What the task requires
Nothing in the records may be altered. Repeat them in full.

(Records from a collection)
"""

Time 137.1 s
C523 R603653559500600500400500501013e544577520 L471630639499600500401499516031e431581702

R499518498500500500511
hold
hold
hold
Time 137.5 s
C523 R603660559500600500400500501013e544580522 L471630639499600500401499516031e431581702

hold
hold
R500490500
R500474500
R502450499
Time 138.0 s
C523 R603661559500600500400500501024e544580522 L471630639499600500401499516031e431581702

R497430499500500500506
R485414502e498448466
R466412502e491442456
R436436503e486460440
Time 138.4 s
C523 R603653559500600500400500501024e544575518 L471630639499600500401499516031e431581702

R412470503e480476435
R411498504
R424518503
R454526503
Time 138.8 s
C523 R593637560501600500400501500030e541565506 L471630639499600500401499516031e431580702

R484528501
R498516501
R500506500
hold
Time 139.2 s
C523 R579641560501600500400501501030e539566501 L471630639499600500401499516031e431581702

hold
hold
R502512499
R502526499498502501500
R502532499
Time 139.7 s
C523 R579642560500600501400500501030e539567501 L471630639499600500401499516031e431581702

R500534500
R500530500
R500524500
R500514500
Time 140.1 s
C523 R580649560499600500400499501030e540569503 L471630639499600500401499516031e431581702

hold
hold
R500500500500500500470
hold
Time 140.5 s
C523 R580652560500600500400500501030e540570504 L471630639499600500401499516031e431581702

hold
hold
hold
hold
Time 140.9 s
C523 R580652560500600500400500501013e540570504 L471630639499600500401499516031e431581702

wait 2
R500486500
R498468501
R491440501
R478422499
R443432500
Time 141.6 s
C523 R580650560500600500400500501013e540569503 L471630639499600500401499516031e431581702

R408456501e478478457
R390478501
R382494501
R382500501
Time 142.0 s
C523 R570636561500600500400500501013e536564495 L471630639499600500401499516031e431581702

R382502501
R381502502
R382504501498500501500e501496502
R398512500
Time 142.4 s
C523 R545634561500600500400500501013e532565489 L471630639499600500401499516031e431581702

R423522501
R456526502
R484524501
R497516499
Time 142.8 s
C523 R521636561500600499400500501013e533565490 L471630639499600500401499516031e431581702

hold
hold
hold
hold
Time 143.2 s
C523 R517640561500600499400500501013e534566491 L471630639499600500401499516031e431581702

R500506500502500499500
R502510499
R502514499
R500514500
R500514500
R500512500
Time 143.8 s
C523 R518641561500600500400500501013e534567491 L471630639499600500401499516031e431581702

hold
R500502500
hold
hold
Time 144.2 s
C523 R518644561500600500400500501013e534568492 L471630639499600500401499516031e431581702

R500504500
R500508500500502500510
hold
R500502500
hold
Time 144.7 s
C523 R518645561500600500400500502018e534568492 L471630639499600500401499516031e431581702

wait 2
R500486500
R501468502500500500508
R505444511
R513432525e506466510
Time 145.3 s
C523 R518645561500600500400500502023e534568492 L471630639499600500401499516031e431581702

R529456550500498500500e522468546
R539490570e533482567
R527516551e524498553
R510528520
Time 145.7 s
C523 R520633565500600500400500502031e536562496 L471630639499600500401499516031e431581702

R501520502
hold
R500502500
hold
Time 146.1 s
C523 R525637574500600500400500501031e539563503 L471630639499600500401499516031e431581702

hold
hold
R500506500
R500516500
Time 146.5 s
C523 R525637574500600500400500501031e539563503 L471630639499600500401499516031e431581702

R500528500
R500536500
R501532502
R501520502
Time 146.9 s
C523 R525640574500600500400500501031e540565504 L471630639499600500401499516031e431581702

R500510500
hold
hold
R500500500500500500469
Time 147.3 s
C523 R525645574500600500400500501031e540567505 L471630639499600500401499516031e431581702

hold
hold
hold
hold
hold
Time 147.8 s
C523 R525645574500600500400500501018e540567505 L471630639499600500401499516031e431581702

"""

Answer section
Time 137.1 s
C523 R603653559500600500400500501013e544577520 L471630639499600500401499516031e431581702

R499518498500500500511
hold
hold
hold
Time 137.5 s
C523 R603660559500600500400500501013e544580522 L471630639499600500401499516031e431581702

hold
hold
R500490500
R500474500
R502450499
Time 138.0 s
C523 R603661559500600500400500501024e544580522 L471630639499600500401499516031e431581702

R497430499500500500506
R485414502e498448466
R466412502e491442456
R436436503e486460440
Time 138.4 s
C523 R603653559500600500400500501024e544575518 L471630639499600500401499516031e431581702

R412470503e480476435
R411498504
R424518503
R454526503
Time 138.8 s
C523 R593637560501600500400501500030e541565506 L471630639499600500401499516031e431580702

R484528501
R498516501
R500506500
hold
Time 139.2 s
C523 R579641560501600500400501501030e539566501 L471630639499600500401499516031e431581702

hold
hold
R502512499
R502526499498502501500
R502532499
Time 139.7 s
C523 R579642560500600501400500501030e539567501 L471630639499600500401499516031e431581702

R500534500
R500530500
R500524500
R500514500
Time 140.1 s
C523 R580649560499600500400499501030e540569503 L471630639499600500401499516031e431581702

hold
hold
R500500500500500500470
hold
Time 140.5 s
C523 R580652560500600500400500501030e540570504 L471630639499600500401499516031e431581702

hold
hold
hold
hold
Time 140.9 s
C523 R580652560500600500400500501013e540570504 L471630639499600500401499516031e431581702

wait 2
R500486500
R498468501
R491440501
R478422499
R443432500
Time 141.6 s
C523 R580650560500600500400500501013e540569503 L471630639499600500401499516031e431581702

R408456501e478478457
R390478501
R382494501
R382500501
Time 142.0 s
C523 R570636561500600500400500501013e536564495 L471630639499600500401499516031e431581702

R382502501
R381502502
R382504501498500501500e501496502
R398512500
Time 142.4 s
C523 R545634561500600500400500501013e532565489 L471630639499600500401499516031e431581702

R423522501
R456526502
R484524501
R497516499
Time 142.8 s
C523 R521636561500600499400500501013e533565490 L471630639499600500401499516031e431581702

hold
hold
hold
hold
Time 143.2 s
C523 R517640561500600499400500501013e534566491 L471630639499600500401499516031e431581702

R500506500502500499500
R502510499
R502514499
R500514500
R500514500
R500512500
Time 143.8 s
C523 R518641561500600500400500501013e534567491 L471630639499600500401499516031e431581702

hold
R500502500
hold
hold
Time 144.2 s
C523 R518644561500600500400500501013e534568492 L471630639499600500401499516031e431581702

R500504500
R500508500500502500510
hold
R500502500
hold
Time 144.7 s
C523 R518645561500600500400500502018e534568492 L471630639499600500401499516031e431581702

wait 2
R500486500
R501468502500500500508
R505444511
R513432525e506466510
Time 145.3 s
C523 R518645561500600500400500502023e534568492 L471630639499600500401499516031e431581702

R529456550500498500500e522468546
R539490570e533482567
R527516551e524498553
R510528520
Time 145.7 s
C523 R520633565500600500400500502031e536562496 L471630639499600500401499516031e431581702

R501520502
hold
R500502500
hold
Time 146.1 s
C523 R525637574500600500400500501031e539563503 L471630639499600500401499516031e431581702

hold
hold
R500506500
R500516500
Time 146.5 s
C523 R525637574500600500400500501031e539563503 L471630639499600500401499516031e431581702

R500528500
R500536500
R501532502
R501520502
Time 146.9 s
C523 R525640574500600500400500501031e540565504 L471630639499600500401499516031e431581702

R500510500
hold
hold
R500500500500500500469
Time 147.3 s
C523 R525645574500600500400500501031e540567505 L471630639499600500401499516031e431581702

hold
hold
hold
hold
hold
Time 147.8 s
C523 R525645574500600500400500501018e540567505 L471630639499600500401499516031e431581702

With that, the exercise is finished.